We implement IDaTPA on Prophet (Fig. 9 shows Prophet’s Module Chart), which is built on SUIF/MACHSUIF [55]. At the intermediate representation(IR) of SUIF, we complete the compiler’s analysis. SUIF-IR produces the profiling information in the form of annotation by profiler of Prophet. The Prophet profiler interprets and executes information, including dynamic instruction number, prediction of control flow path, and prediction of data values. The Prophet’s simulator can simulate \(1\sim 64\) pipelined mips-based R3000 processing elements (PE) and IDaTPA is performed on 4 PEs or 8 PEs. Every PE issues 4 instructions orderly per cycle, and fetches instructions and executes them from one thread. Every PE has a private multiversioned L1 cache with latency of 2 cycles. Multiversioned L1 caches are used to perform cache communication and buffer speculative results of PEs. With a snoopy bus, 8 PEs share one write-back L2 cache. Table 7 shows the simulator’s parameter configuration.

The benchmarks that IDaTPA evaluates include Olden [56] and SPEC2020 [51]. As one popular benchmark to study irregular programs, SPEC2020 and Olden benchmarks deal with complex control flows, irregular data and pointer-intensive structures. The benchmarks comprise of dynamic structures, e.g., lists, DAGs, and trees et al, which are all hard to be parallelized with conventional approaches.

Table 7 Configuration of prophet simulation (per PE)

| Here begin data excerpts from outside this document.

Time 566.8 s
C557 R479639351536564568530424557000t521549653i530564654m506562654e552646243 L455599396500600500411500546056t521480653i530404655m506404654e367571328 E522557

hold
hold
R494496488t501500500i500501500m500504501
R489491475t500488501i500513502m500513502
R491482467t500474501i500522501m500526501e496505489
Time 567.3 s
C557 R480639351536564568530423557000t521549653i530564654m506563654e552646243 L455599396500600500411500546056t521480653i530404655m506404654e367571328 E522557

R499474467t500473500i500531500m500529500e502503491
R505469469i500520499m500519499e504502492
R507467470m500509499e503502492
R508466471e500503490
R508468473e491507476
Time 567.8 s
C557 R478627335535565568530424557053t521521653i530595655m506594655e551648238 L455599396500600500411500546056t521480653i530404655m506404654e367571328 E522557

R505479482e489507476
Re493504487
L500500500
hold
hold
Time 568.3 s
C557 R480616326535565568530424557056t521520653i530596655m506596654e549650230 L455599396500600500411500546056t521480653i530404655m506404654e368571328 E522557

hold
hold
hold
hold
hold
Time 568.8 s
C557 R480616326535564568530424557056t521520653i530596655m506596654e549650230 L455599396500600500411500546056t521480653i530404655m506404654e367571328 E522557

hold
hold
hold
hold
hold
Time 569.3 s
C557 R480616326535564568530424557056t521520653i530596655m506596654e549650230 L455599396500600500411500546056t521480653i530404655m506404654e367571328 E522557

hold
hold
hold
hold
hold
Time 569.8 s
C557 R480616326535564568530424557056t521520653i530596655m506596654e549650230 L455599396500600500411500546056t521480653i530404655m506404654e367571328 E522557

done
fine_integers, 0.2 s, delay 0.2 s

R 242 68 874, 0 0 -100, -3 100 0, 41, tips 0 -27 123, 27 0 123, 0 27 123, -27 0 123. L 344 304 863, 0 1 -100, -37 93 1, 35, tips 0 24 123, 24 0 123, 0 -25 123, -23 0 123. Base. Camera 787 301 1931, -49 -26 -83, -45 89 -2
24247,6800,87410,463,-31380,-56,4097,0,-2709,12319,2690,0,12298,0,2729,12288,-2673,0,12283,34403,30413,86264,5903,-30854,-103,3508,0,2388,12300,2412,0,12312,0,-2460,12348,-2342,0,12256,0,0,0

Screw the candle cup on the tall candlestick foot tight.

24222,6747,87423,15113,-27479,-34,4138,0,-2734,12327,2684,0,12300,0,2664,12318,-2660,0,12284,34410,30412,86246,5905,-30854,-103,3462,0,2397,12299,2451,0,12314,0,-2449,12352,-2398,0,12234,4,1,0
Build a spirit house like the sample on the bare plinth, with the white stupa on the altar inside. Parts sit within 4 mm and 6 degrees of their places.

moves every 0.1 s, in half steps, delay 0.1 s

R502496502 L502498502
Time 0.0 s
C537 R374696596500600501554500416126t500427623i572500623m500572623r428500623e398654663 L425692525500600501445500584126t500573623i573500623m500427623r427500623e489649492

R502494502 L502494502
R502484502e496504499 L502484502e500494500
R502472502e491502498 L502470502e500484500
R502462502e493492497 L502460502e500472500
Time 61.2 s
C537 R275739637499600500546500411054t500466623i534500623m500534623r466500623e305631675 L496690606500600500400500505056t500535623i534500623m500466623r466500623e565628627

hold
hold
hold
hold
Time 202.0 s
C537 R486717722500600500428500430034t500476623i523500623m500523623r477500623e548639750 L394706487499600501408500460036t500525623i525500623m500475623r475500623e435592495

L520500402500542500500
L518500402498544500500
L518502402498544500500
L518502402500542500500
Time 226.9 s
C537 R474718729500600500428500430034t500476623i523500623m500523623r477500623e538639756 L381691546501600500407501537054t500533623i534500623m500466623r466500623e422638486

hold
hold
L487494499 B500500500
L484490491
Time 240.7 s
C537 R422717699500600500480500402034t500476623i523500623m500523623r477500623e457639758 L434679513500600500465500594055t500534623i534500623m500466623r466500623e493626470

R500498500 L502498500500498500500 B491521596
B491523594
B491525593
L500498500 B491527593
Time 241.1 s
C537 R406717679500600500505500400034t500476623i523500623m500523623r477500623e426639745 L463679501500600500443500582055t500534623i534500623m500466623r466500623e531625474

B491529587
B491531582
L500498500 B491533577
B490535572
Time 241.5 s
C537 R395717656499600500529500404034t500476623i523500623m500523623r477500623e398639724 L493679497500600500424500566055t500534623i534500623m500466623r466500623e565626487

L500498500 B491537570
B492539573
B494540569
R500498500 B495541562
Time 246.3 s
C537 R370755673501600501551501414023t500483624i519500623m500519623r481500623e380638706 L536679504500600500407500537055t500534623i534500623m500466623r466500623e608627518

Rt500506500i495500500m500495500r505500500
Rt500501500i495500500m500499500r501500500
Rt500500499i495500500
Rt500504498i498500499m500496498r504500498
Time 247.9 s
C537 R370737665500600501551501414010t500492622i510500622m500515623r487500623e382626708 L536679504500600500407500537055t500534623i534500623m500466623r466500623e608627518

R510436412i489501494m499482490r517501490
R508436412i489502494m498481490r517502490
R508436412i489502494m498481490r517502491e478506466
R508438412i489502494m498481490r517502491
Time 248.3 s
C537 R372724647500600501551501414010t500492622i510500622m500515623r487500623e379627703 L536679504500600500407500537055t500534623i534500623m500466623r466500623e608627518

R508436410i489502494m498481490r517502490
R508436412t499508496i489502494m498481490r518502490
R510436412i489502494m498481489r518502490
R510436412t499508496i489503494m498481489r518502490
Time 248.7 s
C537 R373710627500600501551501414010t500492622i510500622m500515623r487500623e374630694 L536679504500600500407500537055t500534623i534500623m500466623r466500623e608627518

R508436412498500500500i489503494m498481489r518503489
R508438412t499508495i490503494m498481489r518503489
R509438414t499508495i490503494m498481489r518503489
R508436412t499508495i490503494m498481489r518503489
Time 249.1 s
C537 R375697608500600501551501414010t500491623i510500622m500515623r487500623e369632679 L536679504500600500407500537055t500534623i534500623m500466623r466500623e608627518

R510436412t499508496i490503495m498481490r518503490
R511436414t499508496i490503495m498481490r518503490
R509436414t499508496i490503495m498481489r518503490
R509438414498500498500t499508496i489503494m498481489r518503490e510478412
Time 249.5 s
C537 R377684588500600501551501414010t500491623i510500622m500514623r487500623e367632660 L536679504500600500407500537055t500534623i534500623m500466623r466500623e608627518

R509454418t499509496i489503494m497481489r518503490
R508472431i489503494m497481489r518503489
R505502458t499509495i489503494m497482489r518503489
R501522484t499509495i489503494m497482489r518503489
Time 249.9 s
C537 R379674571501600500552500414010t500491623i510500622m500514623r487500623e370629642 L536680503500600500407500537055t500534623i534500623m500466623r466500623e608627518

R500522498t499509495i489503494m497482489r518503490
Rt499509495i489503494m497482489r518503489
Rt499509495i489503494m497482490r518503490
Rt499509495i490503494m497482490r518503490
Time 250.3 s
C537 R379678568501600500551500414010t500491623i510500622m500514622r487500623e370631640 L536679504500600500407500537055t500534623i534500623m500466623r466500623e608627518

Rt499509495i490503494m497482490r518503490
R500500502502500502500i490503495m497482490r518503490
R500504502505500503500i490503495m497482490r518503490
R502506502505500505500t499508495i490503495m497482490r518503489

IDaTPA validates its results with the method of leave-one-out cross-validation. In the method, the program to be partitioned is first of all moved from training set, and based on the left programs a prediction model is built. There is an advantage that the built prediction model never sees the programs to be partitioned before. By applying the prediction model, the left programs’ partition scheme is built. Every program is performed similarly in turn. To solve memory dependence, the paper uses multi-version caches, and a register file to solve register data dependence.

Fig. 9
figure 9

Module chart of prophet

6.2 Results and analysis of experiment

This section focuses on the benefits of IDaTPA firstly and reports its performance on a platform with 4-core. Furthermore, we analyze what type of heuristic is important to every program. Next, we evaluate the approximation of KNN model. Finally, in order to verify the portability of IDaTPA, we reimplement our approach on 8-core platform and deliver a stable performance improvement. In experimental section, HR-based thread partitioning approach [33] and IDaTPA are respectively implemented on Olden and SPEC2020 benchmarks.

6.2.1 Speedup comparison

The experimental results presented in Fig. 10 present overall performance enhancements while using Olden benchmarks with HR-based approach and ANN-based approach [57], and IDaTPA respectively. Seen from Fig. 10, all programs obtain higher speedup improvements in different percentages with IDaTPA, especially health and perimeter have obtained high performance improvement. For further analysis, we make a definition of increasing rate (rate_inc) as:

$$\begin{aligned} rate\_inc=\frac{improved\_speedup-heuristic\_speedup}{heuristic\_speedup}. \end{aligned}$$
(11)

Seen from the rightmost column of Table 8’, the rate_inc changes from 1.01% to 15.89%. Compared to the HR-based approach, these experimental results show that IDaTPA can exploit more parallelism of speculation and yield a better performance enhancement for all Olden benchmarks.

Additionally, Tables 8 and 9 respectively present the dynamic information as well as thread statistics generated by Prophet. The breakdown of speculative execution with HR-based approach (ending with 1) and IDaTPA (ending with 2) are also shown in Fig. 15. The speculative success rate is referred to be SR. Data dependence violations in verification is referred to be DDV. CV indicates violation of control dependence in thread squash. LP indicates a situation of spawning a thread with low priority during threads’ withdrawing.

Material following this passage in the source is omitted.